Implementation of Spear-TTS - multi-speaker text-to-speech attention network, in Pytorch

The text-to-semantic module built here will be used for SoundStorm for conditioning.

Appreciation

  • Stability for their generous sponsorships to work on and open source cutting edge artificial intelligence research

  • Lucas Newman for completing the backtranslation portion, as well as beam search decoding!
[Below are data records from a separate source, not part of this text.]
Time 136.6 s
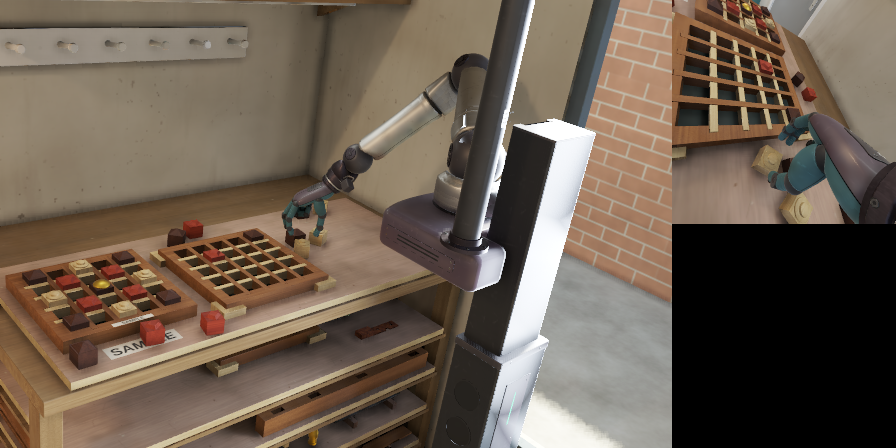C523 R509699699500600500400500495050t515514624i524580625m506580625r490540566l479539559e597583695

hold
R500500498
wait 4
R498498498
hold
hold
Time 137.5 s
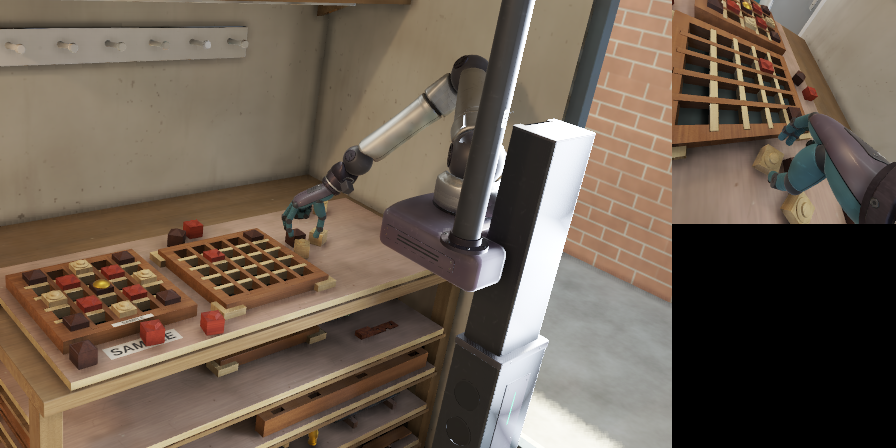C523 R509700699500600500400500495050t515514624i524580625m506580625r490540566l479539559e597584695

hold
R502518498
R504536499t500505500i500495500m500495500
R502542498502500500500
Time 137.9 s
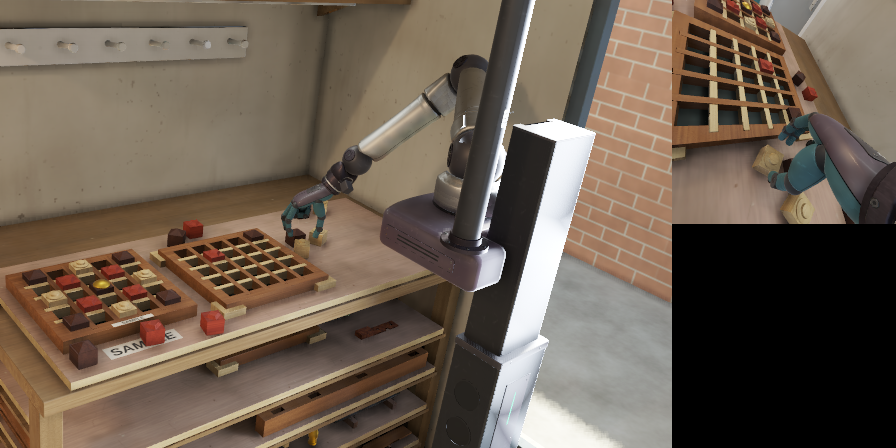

  • Lucas Newman for completing the final text to semantic transformer training code!

Install

$ pip install spear-tts-pytorch

Usage

import torch

from audiolm_pytorch import HubertWithKmeans

from spear_tts_pytorch import (
    TextToSemantic,
    SemanticToTextDatasetGenerator,
    GeneratedAudioTextDataset,
    MockDataset
)

wav2vec = HubertWithKmeans(
    checkpoint_path = './hubert_base_ls960.pt',
    kmeans_path = './hubert_base_ls960_L9_km500.bin'
)

model = TextToSemantic(
    wav2vec = wav2vec,
    dim = 512,
    num_text_token_ids = 256,
    heads = 8,
    target_kv_heads = 2, # grouped query attention, for memory efficient decoding
    source_depth = 1,
    target_depth = 1
)

ds = MockDataset(10)

dataset_generator = SemanticToTextDatasetGenerator(
    model = model,
    dataset = ds,
    folder = './output_folder'
)

dataset_generator(max_length = 2)

generated_dataset = GeneratedAudioTextDataset(
    folder = './output_folder'
)

assert len(generated_dataset) == 10

Todo

  • add eos logic + generate, and hook up end-to-end generation in soundstorm

  • add first pretraining speech-to-speech with the reconstruction of 60% deleted tokens

  • add dropouts for this project, as low-resource

  • add total flexiblity of which layers of encoder / decoder to freeze during training

  • add step for training on small speech -> text corpus and generating pseudo-labelled dataset + finetuning (thanks to @lucasnewman)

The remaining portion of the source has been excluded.